Pref removed (unused). Previously: determines how long to wait for a response until registering a timeout. Default value is 30.

Disclaimer: The information on the MozillaZine Knowledge Base may be incorrect, incomplete or out-of-date.

After the last Firefox update we had the same session timeout issue and the following setting helped to resolve it.

We can control it with network.http.response.timeout parameter.

  1. Open Firefox and type in ‘about:config’ in the address bar and press Enter.
  2. Click on the "I'll be careful, I promise!" button.
  3. Type ‘timeout’ in the search box and network.http.response.timeout parameter will be displayed.
  4. Double-click on the network.http.response.timeout parameter and enter the time value (it is in seconds) that you don't want your session not to timeout, in the box.

For Google Chrome (Tested on ver. 62)

I was trying to keep a socket connection alive from the google chrome's fetch API to a remote express server and found the request headers have to match Node.JS's native <net.socket> connection settings.

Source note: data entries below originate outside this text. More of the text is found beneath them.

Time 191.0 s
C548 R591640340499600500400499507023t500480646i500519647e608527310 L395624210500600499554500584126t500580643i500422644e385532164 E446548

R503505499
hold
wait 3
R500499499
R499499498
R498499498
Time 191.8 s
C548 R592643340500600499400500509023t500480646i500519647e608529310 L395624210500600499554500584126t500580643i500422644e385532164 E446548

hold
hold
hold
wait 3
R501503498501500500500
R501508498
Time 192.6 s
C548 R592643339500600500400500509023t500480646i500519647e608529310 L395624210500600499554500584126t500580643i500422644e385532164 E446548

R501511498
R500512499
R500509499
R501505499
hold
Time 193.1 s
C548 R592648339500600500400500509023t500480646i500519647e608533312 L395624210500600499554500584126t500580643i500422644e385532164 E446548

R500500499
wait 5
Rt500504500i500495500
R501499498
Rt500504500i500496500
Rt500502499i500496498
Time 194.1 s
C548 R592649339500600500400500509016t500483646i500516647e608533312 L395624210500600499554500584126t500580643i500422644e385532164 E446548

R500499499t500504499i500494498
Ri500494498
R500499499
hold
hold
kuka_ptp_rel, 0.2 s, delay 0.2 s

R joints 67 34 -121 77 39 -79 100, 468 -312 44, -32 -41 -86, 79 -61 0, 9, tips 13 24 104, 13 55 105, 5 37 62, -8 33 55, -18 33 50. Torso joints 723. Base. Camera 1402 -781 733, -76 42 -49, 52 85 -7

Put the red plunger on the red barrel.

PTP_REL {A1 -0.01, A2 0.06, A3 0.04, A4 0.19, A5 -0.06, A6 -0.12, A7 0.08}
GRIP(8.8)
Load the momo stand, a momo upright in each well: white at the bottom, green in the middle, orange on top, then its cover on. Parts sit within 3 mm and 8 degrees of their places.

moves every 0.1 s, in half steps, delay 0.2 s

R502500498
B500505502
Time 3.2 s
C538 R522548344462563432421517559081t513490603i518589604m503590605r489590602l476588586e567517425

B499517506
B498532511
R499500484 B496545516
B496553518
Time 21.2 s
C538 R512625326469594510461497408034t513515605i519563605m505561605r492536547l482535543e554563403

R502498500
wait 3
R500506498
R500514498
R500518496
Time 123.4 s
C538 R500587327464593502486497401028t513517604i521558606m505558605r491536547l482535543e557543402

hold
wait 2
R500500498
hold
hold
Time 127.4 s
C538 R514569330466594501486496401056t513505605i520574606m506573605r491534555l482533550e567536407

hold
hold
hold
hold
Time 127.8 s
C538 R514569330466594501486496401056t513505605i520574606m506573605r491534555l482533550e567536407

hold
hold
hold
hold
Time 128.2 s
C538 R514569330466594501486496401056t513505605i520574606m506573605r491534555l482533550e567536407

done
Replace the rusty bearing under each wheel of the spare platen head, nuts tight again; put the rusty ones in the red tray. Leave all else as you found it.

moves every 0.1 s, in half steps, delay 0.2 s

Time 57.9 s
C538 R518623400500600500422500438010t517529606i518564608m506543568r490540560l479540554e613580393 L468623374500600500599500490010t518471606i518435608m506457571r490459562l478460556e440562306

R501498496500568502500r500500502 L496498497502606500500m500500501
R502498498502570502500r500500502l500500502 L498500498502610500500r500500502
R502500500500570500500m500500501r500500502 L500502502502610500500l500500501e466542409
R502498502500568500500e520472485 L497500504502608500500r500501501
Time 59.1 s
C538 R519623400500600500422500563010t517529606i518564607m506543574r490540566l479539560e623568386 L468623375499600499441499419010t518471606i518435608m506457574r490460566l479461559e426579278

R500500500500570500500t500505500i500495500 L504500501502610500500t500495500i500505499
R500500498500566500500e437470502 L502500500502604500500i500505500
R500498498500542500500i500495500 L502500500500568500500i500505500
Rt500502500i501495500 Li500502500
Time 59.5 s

I set the headers object on my client-side script with the following options:

/* ----- */
head = new headers();
head.append("Connnection", "keep-alive")
head.append("Keep-Alive", `timeout=${1*60*5}`) //in seconds, not milliseconds
/* apply more definitions to the header */
fetch(url, {
method: 'OPTIONS',
credentials: "include",
body: JSON.stringify(data),
cors: 'cors',
headers: head, //could be object literal too
cache: 'default'
})
.then(response=>{
....
}).catch(err=>{...});

And on my express server I setup my router as follows:

 router.head('absolute or regex', (request, response, next)=>{
req.setTimeout(1000*60*5, ()=>{
console.info("socket timed out");
});
console.info("Proceeding down the middleware chain link...\n\n");
next();
});


/*Keep the socket alive by enabling it on the server, with an optional
delay on the last packet sent
*/
server.on('connection', (socket)=>socket.setKeepAlive(true, 10))

WARNING

Please use common sense and make sure the users you're keeping the socket connection open to is validated and serialized. It works for Firefox as well, but it's really vulnerable if you keep the TCP connection open for longer than 5 minutes.

I'm not sure how some of the lesser known browsers operate, but I'll append to this answer with the Microsoft browser details as well.